I am interested ONLY in hypertrophy. I read this recent article dated 01/12/16 you wrote about the SINGLE BEST MUSCLE BUILDING METHOD that scientifically backed going to failure for hypertrophy and stated the % of your 1RM was insignificant. So 30% of your 1RM to failure was no different than 80% of your 1RM to failure. Obviously, failure was the key component regardless of load: The Single Best Muscle-Building Method
But then I read another article published on 10/12/16 after that suggested those high reps create cortisol and you indicated that lower reps till failure with higher frequency was the BEST way for a natty lifter to add muscle. The Best Damn Workout Plan For Natural Lifters
So my question is, do the latest articles trump the previous articles including the leg “tip” today? I know you and everyone in the business is always learning from the latest research, but the high rep leg press thing seems to make sense. But, after re-reading that cortisol is the biggest enemy to protein synthesis I am dubious to include it into the “training for natty” routine you posted a few weeks ago.

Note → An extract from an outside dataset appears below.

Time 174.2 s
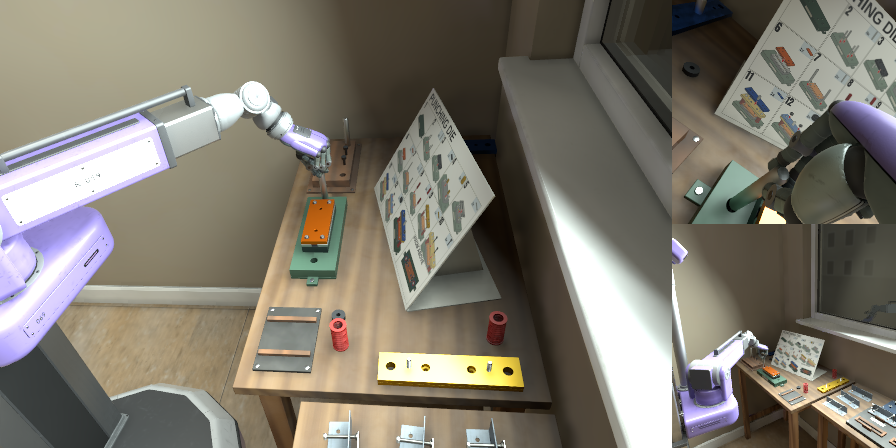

Can you please clarify, it would be very much appreciated. Thanks.
He clarified this in some other thread. Go with the newer material.
Although like the previous poster said the older one can work and may just not be meant to ran for a long period of time, if that’s the case they are not really contradicting themselves.
As for the science behind this, one method may be better in general but there are other factors too. The leg program may focus on legs and your other lifts won’t increase during this time, if your goal is legs then that’s great, if not then it may not be the best choice. If some new method is more fun or motivating for you you could make up for a less than ideal program by putting in more effort, in that case it IS the better program regardless of science. Schedule is a big one, if you can’t make it to the gym everyday then a 6 day a week program modified for less days might not work at all. Other factors could be lifting experience, strength levels, age etc.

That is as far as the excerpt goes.